The invention provides a combination optimization-based near-infrared non-invasive blood glucose detection wavelength variable screening method. The method comprises the following steps of firstly obtaining transmissivity spectral data of human blood glucose detection by adopting LED near-infrared light sources with different wavelengths; secondly selecting an optimal variable group in groups by using a continuous projection algorithm, a genetic algorithm and a gradual selection algorithm for multiple pieces of wavelength variable data by taking a root-mean-square error as an index in combination with linear regression modeling; thirdly performing scoring on each group of variables through a weighted scoring method; and finally recombining three groups of variables, sorting comprehensive scores in sequence from high to low, and selecting first few variables with highest scores as final auxiliary variables. According to an algorithm, a most effective wavelength combination is extracted through weighted combination optimization for the problem of an over-fitting phenomenon of a model due to excessive wavelength variables in regression modeling; and the variables are accurately selected, so that the model can be greatly simplified, the calculation complexity of the model is lowered, and the prediction capability and the real-timelines and robustness of non-invasive blood glucose detection are improved.

Description

technical field [0001] The invention belongs to the technical field of non-invasive blood sugar detection by near-infrared light transmission, and in particular relates to a method for selecting a near-infrared wavelength variable using a combination optimization algorithm for non-invasive blood sugar detection of a human body.
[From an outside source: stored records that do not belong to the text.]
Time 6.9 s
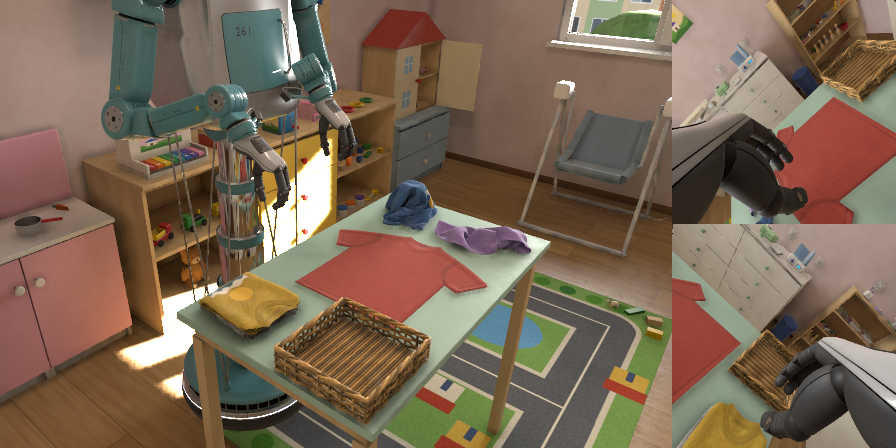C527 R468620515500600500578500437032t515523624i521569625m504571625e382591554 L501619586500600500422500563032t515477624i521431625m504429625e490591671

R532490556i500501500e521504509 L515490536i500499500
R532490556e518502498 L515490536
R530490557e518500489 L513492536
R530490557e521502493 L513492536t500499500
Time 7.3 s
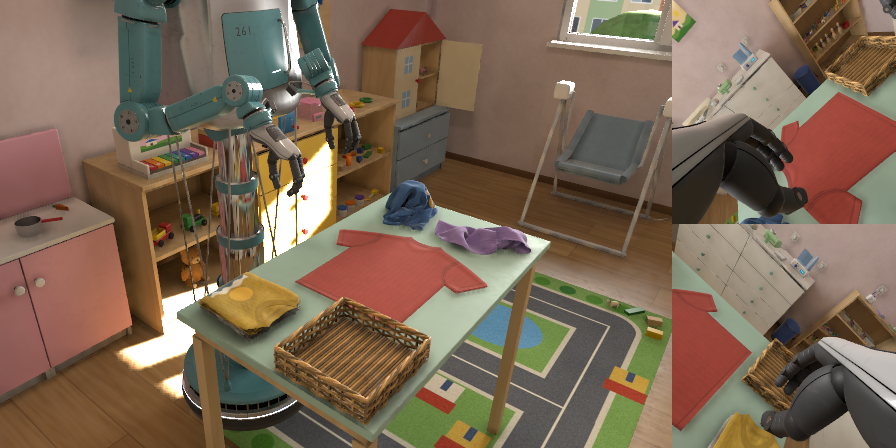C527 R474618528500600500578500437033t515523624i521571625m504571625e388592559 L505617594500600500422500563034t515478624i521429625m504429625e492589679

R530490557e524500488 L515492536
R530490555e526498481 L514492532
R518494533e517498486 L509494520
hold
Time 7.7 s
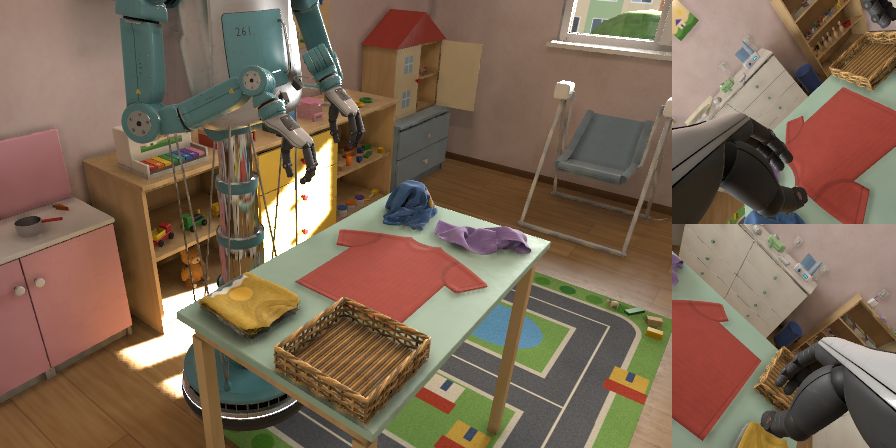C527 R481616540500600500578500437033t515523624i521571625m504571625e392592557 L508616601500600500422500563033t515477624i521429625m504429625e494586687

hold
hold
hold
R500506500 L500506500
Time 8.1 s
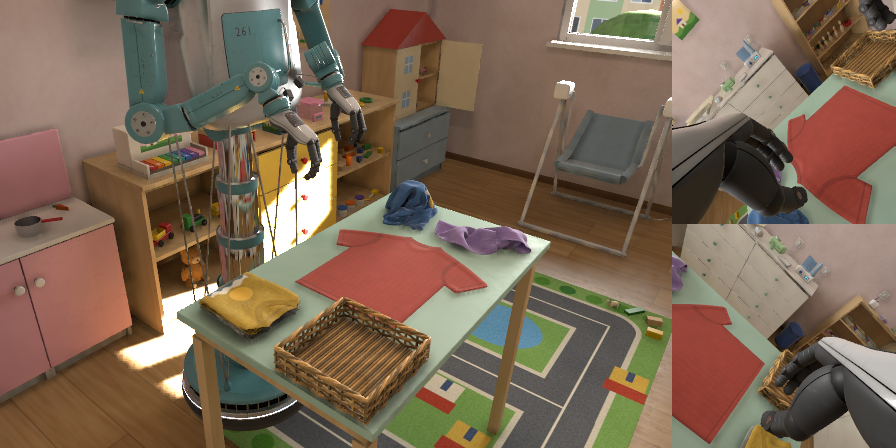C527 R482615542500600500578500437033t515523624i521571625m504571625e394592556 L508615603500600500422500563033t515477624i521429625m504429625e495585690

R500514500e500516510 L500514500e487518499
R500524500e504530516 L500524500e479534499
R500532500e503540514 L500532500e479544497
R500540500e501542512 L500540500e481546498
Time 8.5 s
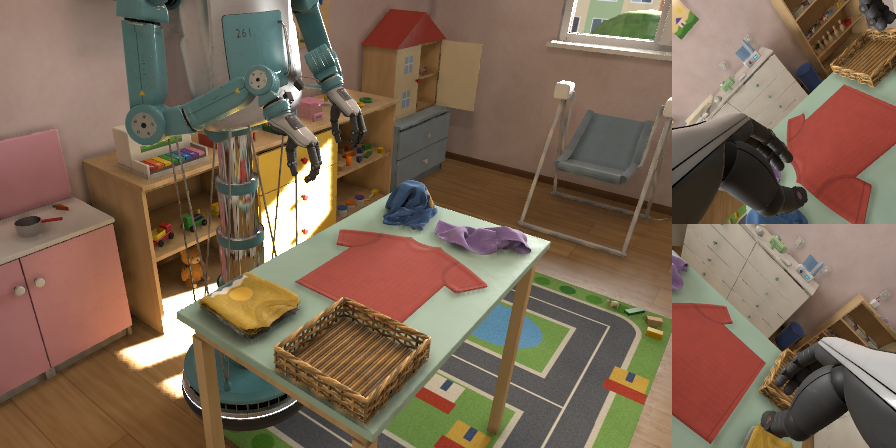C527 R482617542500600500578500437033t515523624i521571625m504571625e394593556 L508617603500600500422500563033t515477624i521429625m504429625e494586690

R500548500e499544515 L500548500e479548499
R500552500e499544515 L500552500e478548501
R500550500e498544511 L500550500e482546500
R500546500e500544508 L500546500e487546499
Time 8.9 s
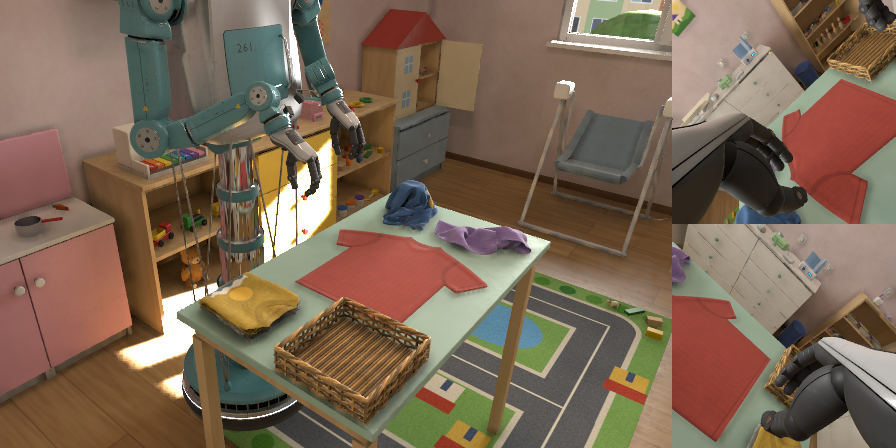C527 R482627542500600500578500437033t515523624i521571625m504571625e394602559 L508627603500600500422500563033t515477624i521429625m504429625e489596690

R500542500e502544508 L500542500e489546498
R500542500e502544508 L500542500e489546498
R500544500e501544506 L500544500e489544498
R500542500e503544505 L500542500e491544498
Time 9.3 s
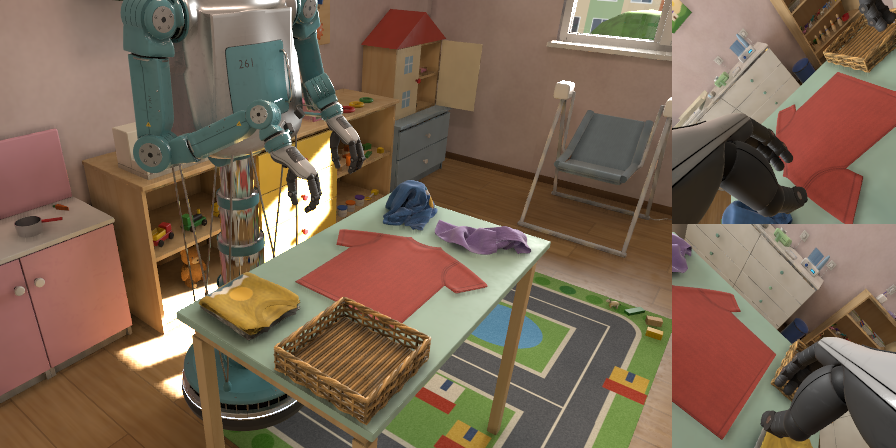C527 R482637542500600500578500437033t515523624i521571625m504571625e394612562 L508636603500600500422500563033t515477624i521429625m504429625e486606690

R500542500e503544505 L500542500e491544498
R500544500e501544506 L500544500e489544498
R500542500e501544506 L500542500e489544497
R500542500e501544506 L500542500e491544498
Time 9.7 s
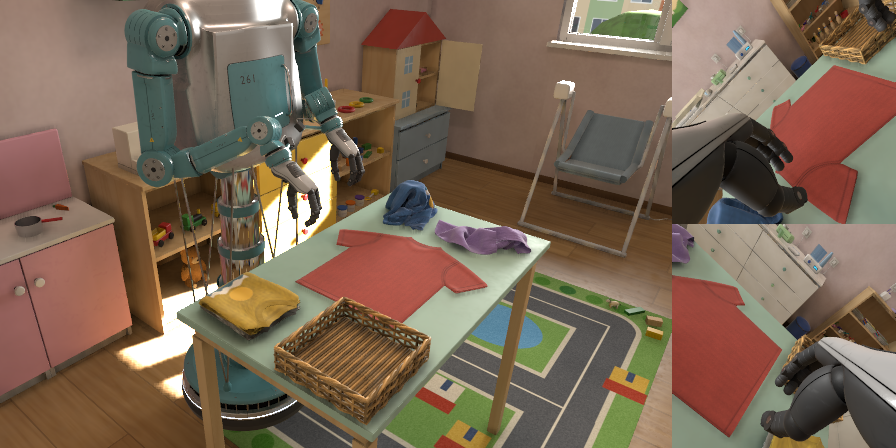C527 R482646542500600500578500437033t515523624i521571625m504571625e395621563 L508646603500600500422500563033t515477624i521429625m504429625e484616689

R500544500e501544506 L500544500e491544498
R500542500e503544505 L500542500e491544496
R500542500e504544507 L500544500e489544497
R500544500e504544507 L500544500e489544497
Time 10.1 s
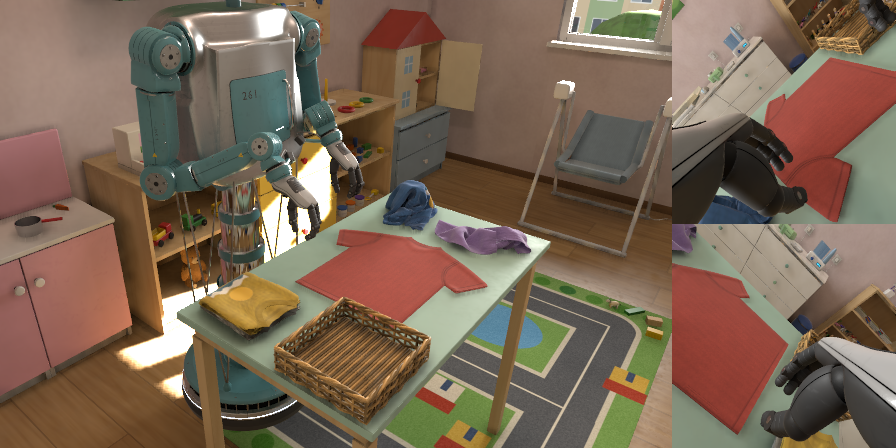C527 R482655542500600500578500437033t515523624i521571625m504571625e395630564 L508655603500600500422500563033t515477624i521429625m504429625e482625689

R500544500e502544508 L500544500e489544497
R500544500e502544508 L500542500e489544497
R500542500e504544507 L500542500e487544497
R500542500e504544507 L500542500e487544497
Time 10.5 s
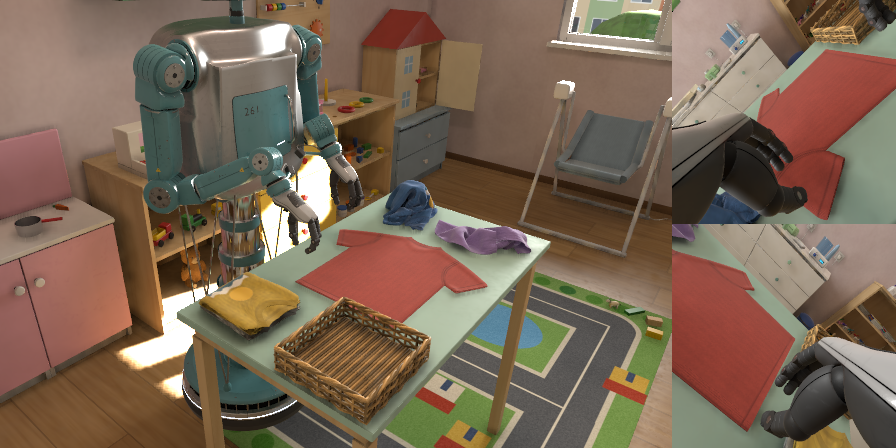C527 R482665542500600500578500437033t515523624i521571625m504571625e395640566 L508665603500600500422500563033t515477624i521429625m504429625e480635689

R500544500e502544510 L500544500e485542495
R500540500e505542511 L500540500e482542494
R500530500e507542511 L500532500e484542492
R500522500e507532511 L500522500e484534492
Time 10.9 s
Background technique [0002] In recent years, with the development of chemometrics and the improvement of the design and manufacture of optical components, the concept and practice of near-infrared (NIR, Near infrared) spectral analysis technology for non-invasive detection of human blood sugar have become more and more mature. The regression model between the LED near-infrared light source transmission method and the blood sugar concentration of the human body can be used to predict the blood sugar concentration of the human body. There are many LEDs with different wavelengths to choose from in engineering applications. In the modeling of NIR combi...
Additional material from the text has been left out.